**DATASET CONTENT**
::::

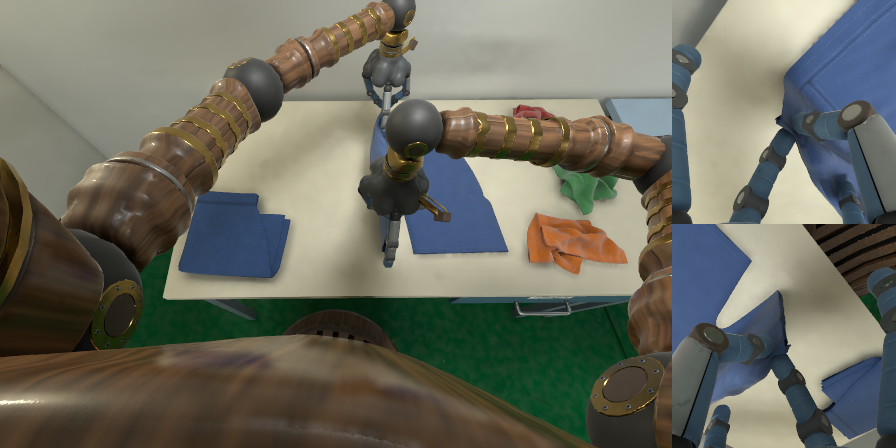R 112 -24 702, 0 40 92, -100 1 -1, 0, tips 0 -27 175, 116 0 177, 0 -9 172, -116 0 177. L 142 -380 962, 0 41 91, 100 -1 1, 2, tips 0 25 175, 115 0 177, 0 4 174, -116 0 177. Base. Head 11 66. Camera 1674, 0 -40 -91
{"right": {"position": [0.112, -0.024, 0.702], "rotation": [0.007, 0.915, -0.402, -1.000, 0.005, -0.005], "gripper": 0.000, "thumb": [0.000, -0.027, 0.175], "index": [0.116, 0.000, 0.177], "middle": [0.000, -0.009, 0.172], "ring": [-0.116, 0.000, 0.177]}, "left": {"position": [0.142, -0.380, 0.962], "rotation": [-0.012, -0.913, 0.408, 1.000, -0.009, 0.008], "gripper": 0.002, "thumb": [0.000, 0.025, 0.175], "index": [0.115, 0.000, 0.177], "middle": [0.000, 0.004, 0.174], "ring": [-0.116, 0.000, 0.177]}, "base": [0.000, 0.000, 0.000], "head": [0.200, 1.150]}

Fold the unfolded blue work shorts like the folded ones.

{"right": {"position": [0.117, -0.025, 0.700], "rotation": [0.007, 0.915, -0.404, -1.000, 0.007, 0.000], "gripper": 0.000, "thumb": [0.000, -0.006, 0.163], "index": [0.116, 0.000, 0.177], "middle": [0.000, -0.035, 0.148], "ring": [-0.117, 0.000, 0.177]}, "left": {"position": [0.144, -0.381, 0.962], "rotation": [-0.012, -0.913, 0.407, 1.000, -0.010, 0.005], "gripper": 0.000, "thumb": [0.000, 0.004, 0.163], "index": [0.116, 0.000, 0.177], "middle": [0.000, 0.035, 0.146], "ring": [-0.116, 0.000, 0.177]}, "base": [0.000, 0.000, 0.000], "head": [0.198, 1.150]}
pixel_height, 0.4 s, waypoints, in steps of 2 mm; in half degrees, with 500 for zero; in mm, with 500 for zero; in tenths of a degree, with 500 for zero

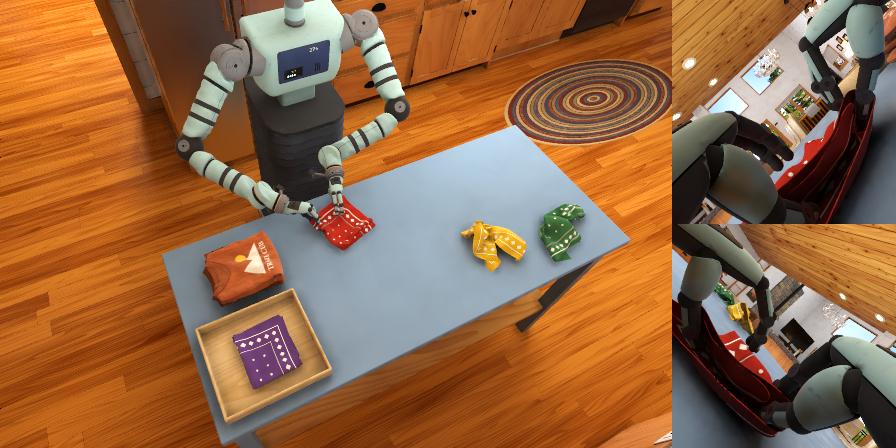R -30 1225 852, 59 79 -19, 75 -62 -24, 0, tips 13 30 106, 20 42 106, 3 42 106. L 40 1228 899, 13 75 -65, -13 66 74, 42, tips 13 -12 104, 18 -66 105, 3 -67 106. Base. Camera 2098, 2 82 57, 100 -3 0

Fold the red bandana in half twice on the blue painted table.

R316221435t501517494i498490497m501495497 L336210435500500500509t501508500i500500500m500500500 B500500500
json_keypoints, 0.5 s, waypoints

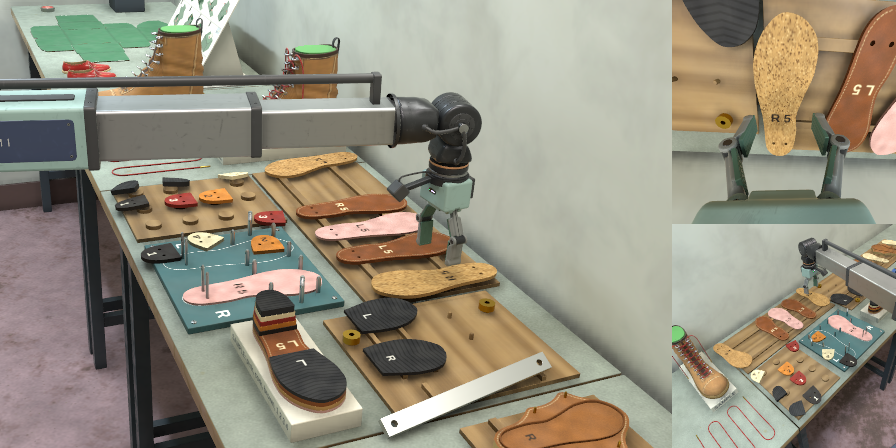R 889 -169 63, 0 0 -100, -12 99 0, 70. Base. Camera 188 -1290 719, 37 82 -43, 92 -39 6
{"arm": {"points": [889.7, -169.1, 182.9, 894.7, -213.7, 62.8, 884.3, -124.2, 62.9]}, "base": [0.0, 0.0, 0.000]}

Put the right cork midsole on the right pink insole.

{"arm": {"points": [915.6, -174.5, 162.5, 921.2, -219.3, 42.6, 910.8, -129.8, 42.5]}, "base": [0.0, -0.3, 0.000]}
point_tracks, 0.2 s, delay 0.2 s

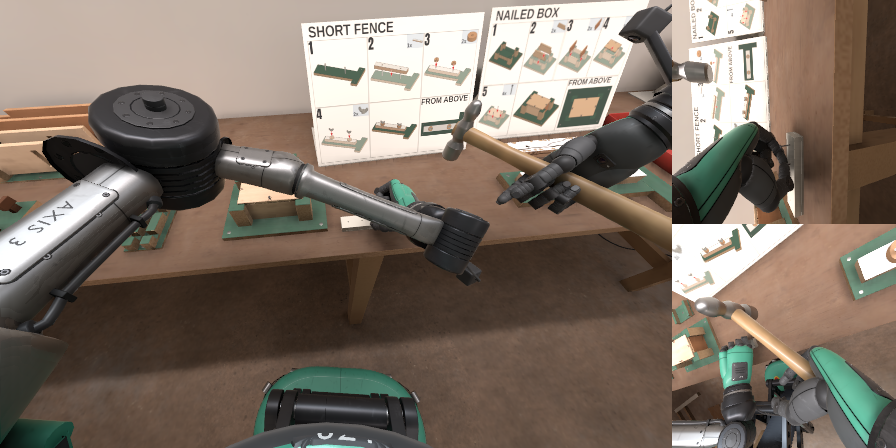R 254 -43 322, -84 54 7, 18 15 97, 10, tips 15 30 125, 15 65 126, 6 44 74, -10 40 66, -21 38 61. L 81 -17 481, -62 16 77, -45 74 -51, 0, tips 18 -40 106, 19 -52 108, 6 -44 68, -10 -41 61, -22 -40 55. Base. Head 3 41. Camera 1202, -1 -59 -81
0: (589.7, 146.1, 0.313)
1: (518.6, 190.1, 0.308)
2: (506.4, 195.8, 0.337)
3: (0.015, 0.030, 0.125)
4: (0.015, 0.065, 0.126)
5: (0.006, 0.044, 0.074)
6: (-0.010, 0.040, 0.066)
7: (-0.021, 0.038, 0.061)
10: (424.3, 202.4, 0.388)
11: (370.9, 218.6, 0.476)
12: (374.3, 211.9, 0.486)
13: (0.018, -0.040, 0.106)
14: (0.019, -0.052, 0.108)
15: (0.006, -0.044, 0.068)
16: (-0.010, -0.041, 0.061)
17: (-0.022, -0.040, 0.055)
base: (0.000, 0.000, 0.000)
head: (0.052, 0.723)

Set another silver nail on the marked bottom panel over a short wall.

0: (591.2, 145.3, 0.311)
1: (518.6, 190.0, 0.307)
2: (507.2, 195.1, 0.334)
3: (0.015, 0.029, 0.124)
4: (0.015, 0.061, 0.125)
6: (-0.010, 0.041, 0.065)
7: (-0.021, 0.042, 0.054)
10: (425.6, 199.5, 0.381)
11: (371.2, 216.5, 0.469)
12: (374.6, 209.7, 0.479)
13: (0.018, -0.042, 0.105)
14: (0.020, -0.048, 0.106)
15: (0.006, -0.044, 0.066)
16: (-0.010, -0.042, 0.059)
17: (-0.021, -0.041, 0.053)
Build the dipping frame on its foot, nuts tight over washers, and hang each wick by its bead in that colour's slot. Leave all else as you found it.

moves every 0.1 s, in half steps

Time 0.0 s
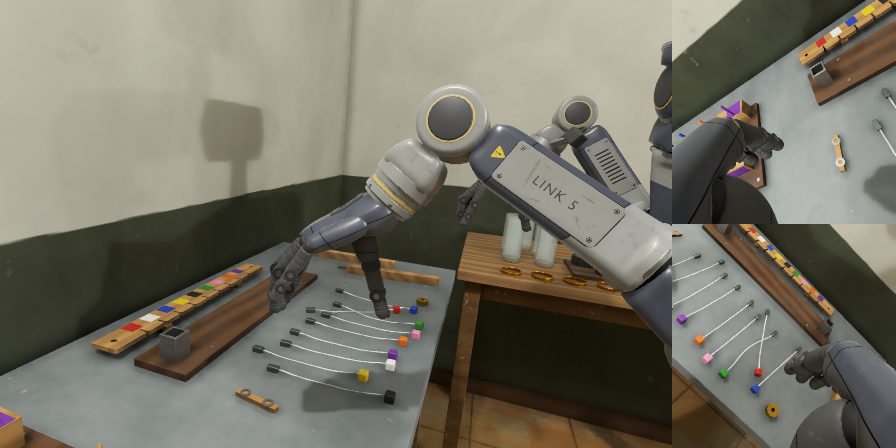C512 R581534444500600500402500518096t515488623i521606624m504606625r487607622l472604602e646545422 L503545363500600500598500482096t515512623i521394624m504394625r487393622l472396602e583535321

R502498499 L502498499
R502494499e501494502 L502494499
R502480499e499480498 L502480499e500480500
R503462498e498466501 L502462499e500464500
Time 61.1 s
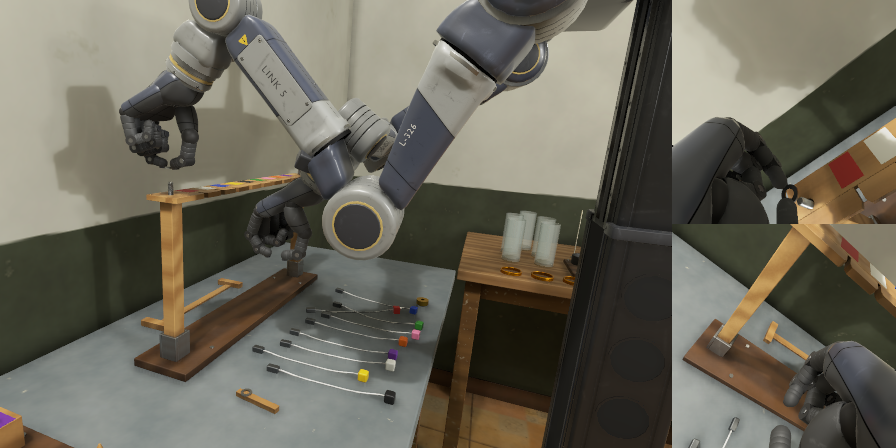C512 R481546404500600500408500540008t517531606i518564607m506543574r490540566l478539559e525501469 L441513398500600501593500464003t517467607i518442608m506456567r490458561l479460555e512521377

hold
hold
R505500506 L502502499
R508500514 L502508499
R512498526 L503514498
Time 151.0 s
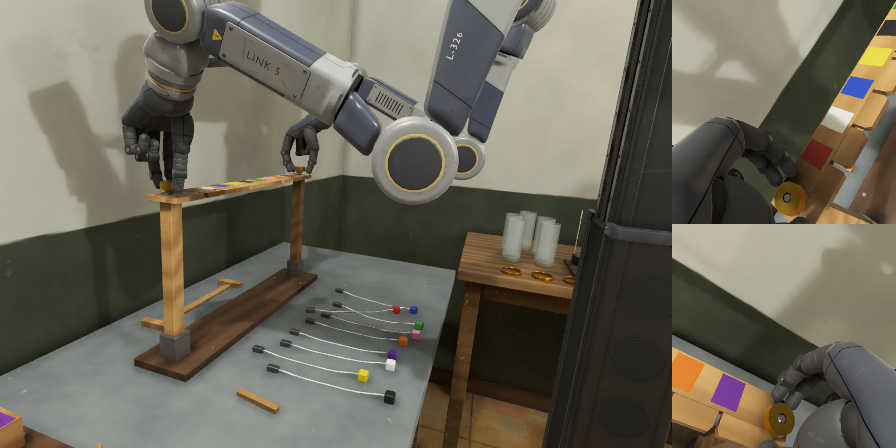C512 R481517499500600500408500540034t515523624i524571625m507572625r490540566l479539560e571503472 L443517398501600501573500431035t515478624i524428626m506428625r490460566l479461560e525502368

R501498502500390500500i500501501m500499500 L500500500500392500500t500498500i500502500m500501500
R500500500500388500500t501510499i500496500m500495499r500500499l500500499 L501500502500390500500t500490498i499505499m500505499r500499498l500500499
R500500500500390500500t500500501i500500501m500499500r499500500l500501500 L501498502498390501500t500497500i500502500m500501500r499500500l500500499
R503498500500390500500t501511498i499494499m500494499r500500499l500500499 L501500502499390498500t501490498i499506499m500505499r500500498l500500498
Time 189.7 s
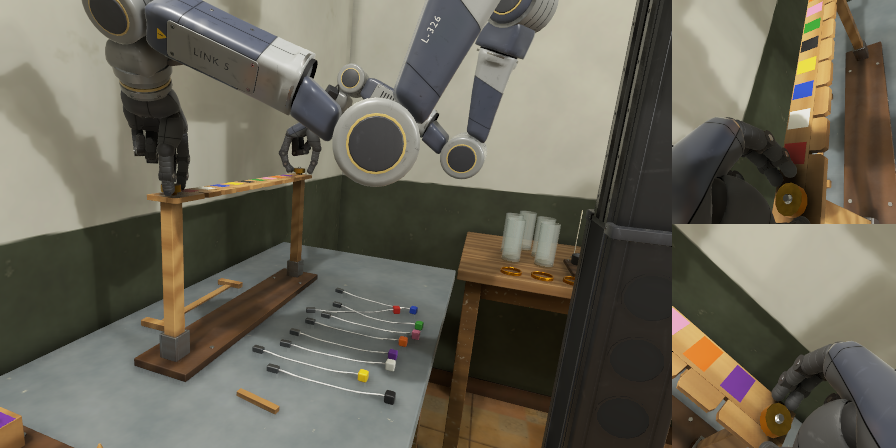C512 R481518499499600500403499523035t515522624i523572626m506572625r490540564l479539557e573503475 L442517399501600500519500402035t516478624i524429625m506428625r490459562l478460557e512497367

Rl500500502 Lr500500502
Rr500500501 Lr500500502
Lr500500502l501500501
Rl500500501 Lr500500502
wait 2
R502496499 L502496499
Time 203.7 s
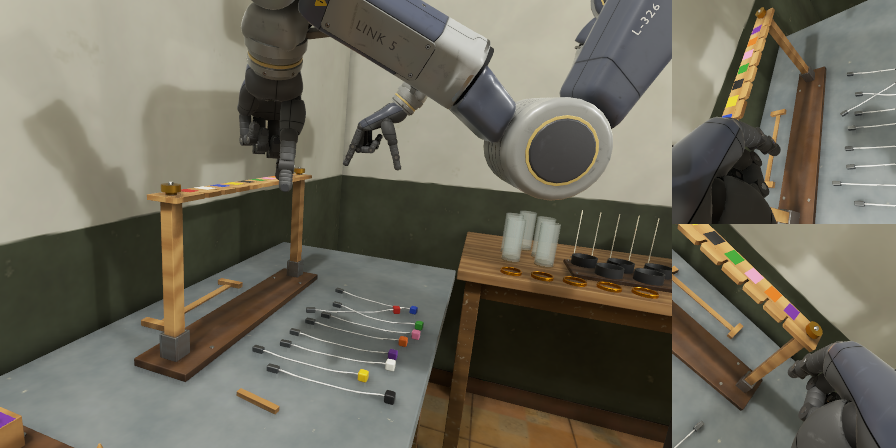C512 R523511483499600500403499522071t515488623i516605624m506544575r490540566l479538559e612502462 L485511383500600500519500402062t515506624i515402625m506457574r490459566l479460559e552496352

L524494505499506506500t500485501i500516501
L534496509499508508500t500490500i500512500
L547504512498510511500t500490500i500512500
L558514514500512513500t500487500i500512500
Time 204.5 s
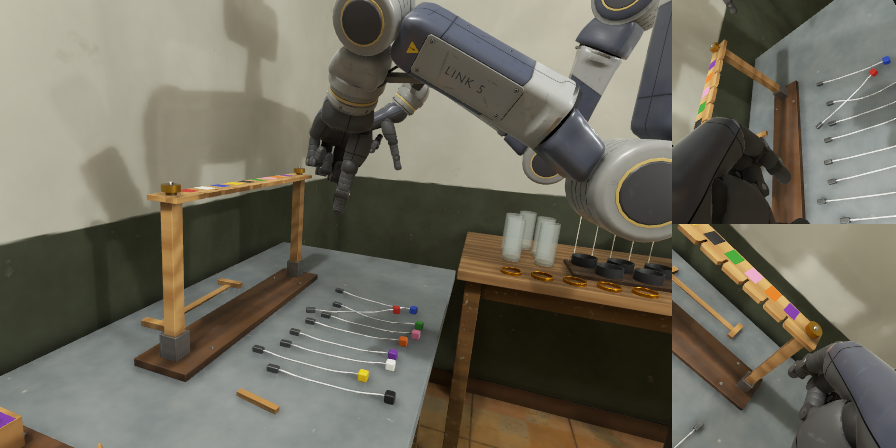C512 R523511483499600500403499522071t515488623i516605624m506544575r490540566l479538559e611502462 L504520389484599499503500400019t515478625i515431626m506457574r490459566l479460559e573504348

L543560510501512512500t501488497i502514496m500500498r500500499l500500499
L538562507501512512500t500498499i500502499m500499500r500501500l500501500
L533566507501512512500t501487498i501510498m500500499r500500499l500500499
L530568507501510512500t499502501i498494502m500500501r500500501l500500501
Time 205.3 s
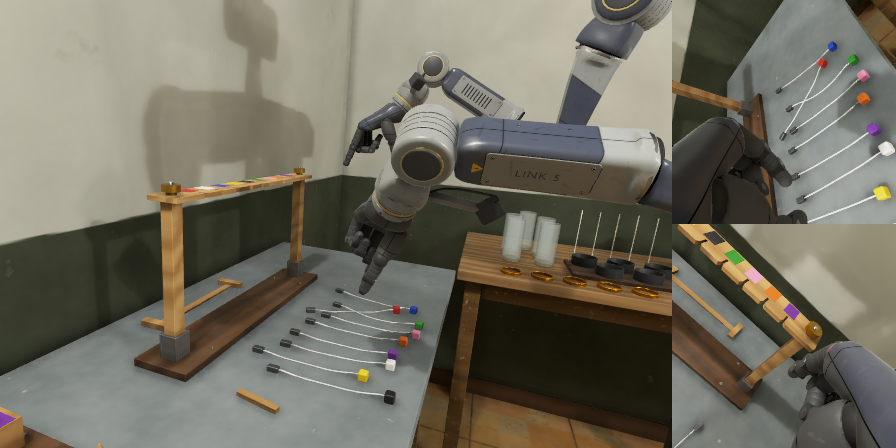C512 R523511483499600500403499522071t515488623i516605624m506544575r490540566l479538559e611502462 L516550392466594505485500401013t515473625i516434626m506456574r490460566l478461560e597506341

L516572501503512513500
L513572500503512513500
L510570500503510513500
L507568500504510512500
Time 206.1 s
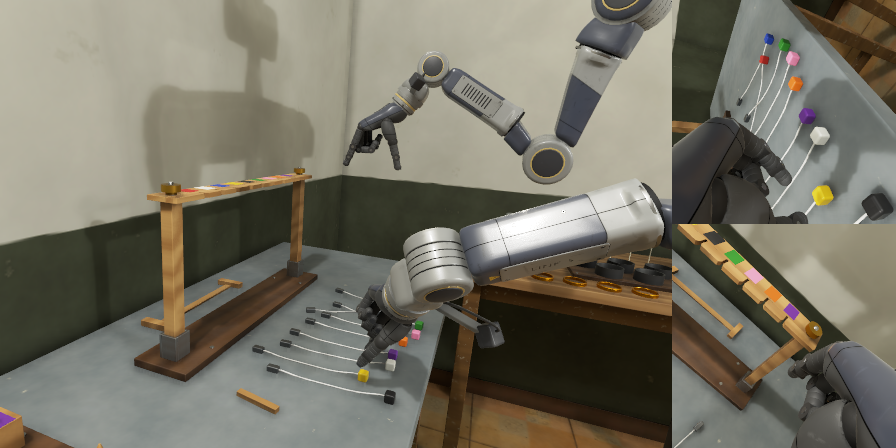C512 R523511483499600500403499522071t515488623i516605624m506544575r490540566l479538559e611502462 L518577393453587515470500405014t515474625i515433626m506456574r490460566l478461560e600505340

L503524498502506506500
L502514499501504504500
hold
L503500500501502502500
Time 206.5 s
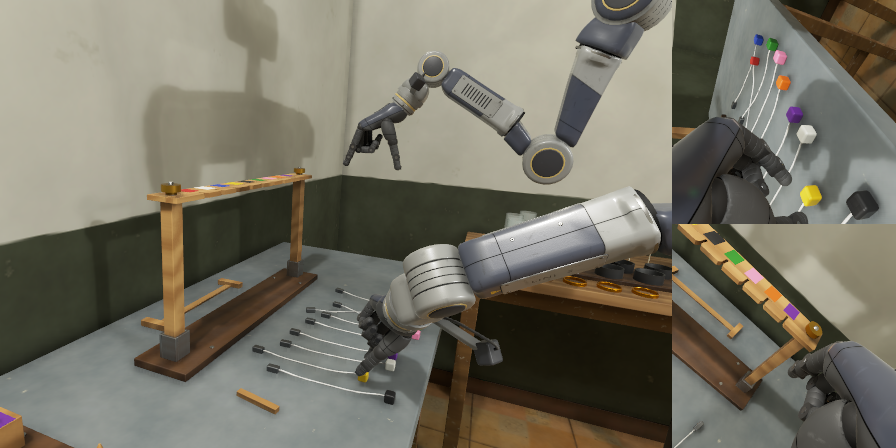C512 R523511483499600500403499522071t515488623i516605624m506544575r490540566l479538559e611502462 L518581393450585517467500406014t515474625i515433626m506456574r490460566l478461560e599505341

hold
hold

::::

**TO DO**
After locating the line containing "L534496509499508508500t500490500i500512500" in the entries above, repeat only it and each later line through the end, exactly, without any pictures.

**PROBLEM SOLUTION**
L534496509499508508500t500490500i500512500
L547504512498510511500t500490500i500512500
L558514514500512513500t500487500i500512500
Time 204.5 s
C512 R523511483499600500403499522071t515488623i516605624m506544575r490540566l479538559e611502462 L504520389484599499503500400019t515478625i515431626m506457574r490459566l479460559e573504348

L543560510501512512500t501488497i502514496m500500498r500500499l500500499
L538562507501512512500t500498499i500502499m500499500r500501500l500501500
L533566507501512512500t501487498i501510498m500500499r500500499l500500499
L530568507501510512500t499502501i498494502m500500501r500500501l500500501
Time 205.3 s
C512 R523511483499600500403499522071t515488623i516605624m506544575r490540566l479538559e611502462 L516550392466594505485500401013t515473625i516434626m506456574r490460566l478461560e597506341

L516572501503512513500
L513572500503512513500
L510570500503510513500
L507568500504510512500
Time 206.1 s
C512 R523511483499600500403499522071t515488623i516605624m506544575r490540566l479538559e611502462 L518577393453587515470500405014t515474625i515433626m506456574r490460566l478461560e600505340

L503524498502506506500
L502514499501504504500
hold
L503500500501502502500
Time 206.5 s
C512 R523511483499600500403499522071t515488623i516605624m506544575r490540566l479538559e611502462 L518581393450585517467500406014t515474625i515433626m506456574r490460566l478461560e599505341

hold
hold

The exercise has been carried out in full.